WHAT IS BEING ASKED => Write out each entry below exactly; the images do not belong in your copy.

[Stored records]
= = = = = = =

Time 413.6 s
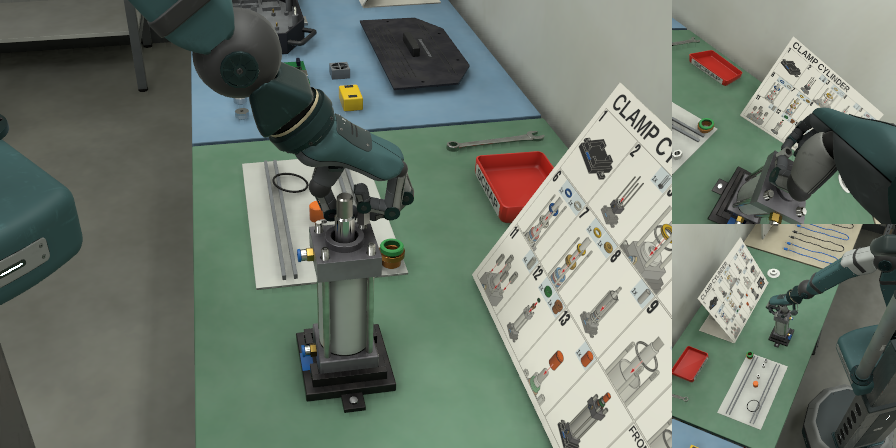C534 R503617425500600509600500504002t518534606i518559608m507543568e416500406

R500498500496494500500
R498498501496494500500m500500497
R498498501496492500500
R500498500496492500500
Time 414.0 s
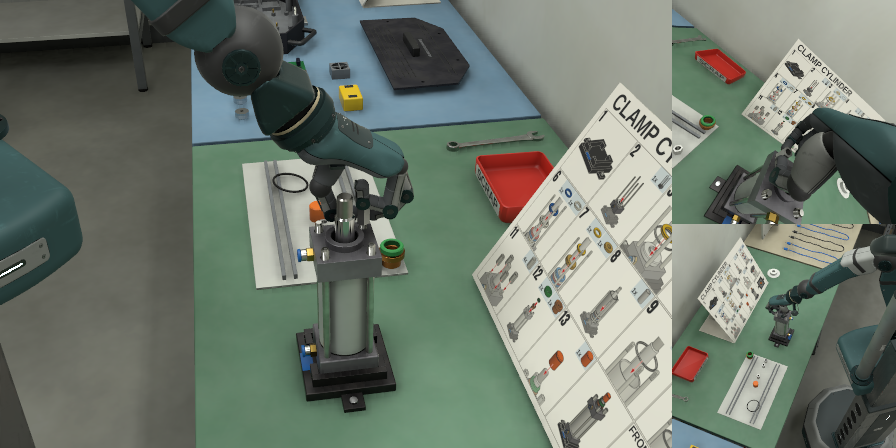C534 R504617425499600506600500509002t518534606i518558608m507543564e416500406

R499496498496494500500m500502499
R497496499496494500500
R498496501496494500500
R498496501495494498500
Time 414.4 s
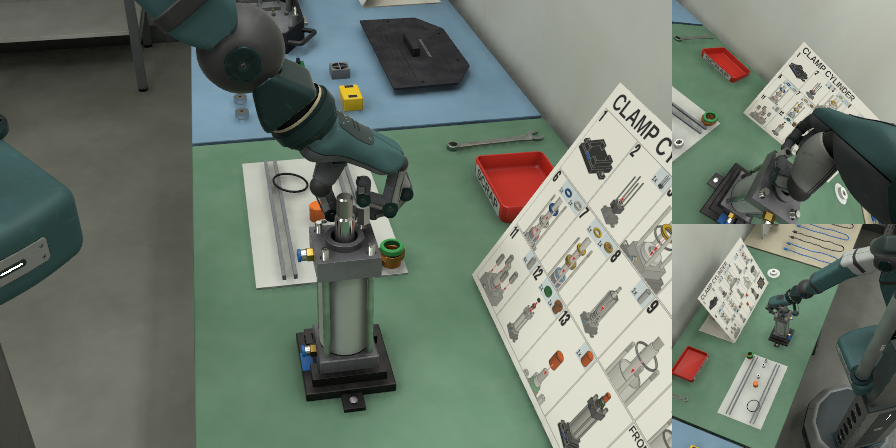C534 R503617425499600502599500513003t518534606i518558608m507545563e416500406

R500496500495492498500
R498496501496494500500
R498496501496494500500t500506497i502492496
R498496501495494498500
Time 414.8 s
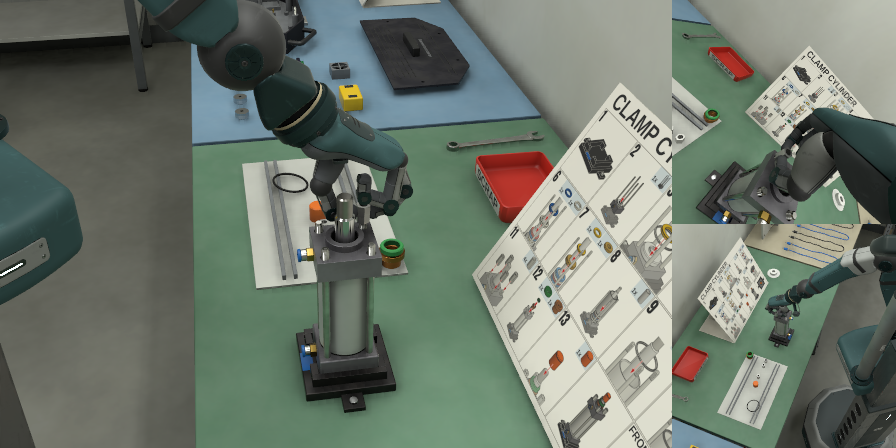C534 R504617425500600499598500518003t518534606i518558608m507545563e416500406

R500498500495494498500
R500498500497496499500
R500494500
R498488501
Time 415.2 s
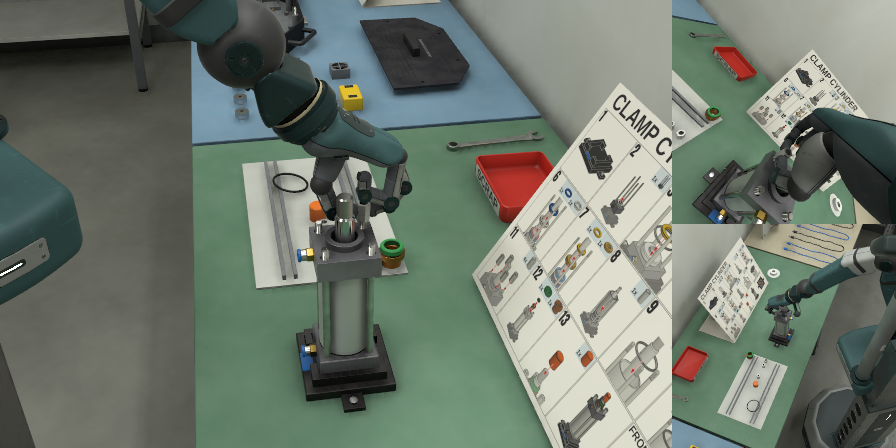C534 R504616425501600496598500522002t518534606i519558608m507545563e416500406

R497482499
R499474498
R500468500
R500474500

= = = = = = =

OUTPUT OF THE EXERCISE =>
Time 413.6 s
C534 R503617425500600509600500504002t518534606i518559608m507543568e416500406

R500498500496494500500
R498498501496494500500m500500497
R498498501496492500500
R500498500496492500500
Time 414.0 s
C534 R504617425499600506600500509002t518534606i518558608m507543564e416500406

R499496498496494500500m500502499
R497496499496494500500
R498496501496494500500
R498496501495494498500
Time 414.4 s
C534 R503617425499600502599500513003t518534606i518558608m507545563e416500406

R500496500495492498500
R498496501496494500500
R498496501496494500500t500506497i502492496
R498496501495494498500
Time 414.8 s
C534 R504617425500600499598500518003t518534606i518558608m507545563e416500406

R500498500495494498500
R500498500497496499500
R500494500
R498488501
Time 415.2 s
C534 R504616425501600496598500522002t518534606i519558608m507545563e416500406

R497482499
R499474498
R500468500
R500474500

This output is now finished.